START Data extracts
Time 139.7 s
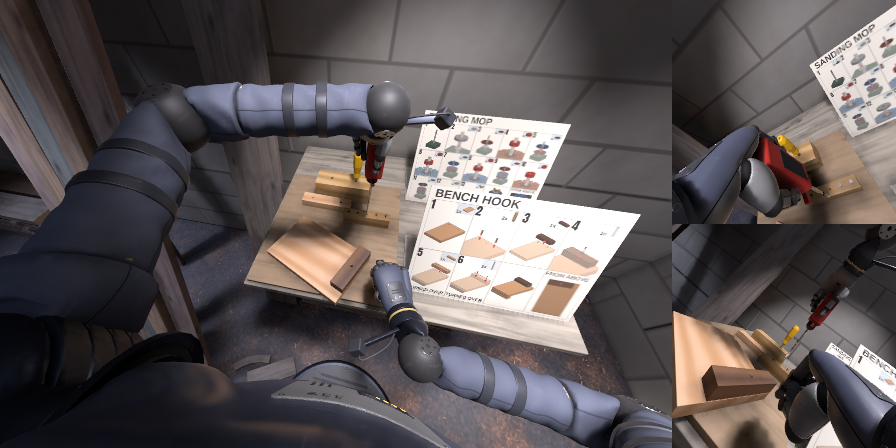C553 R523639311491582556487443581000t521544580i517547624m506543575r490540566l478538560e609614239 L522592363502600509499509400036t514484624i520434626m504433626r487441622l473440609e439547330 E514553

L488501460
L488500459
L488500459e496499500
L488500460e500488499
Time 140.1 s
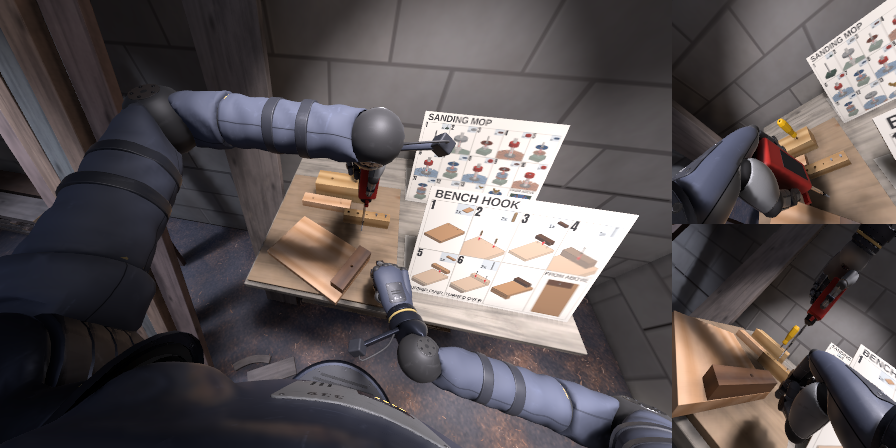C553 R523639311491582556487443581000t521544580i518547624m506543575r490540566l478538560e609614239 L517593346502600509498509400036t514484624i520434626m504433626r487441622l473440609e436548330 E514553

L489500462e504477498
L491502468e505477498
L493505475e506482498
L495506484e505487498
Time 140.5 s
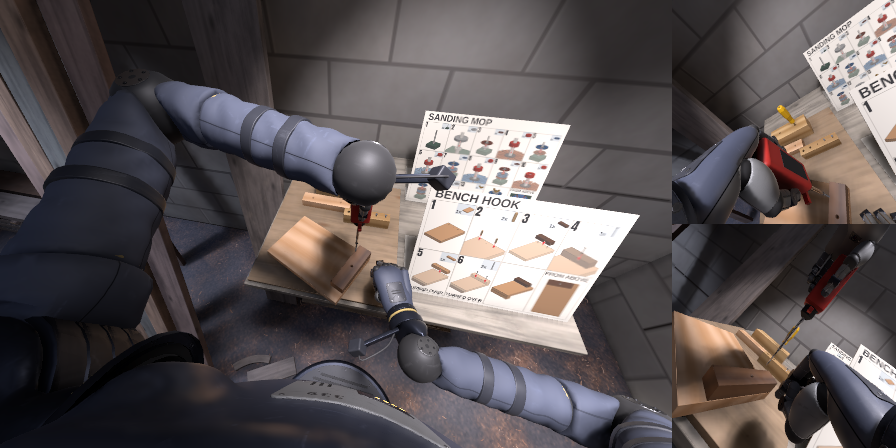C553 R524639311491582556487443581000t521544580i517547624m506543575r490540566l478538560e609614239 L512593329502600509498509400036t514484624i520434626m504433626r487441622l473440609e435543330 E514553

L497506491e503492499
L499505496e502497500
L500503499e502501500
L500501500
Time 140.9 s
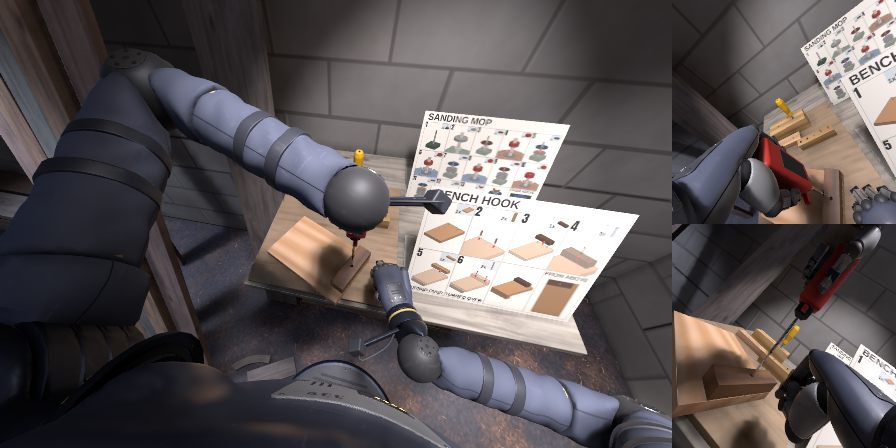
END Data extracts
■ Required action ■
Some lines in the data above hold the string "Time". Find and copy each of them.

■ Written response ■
Time 139.7 s
Time 140.1 s
Time 140.5 s
Time 140.9 s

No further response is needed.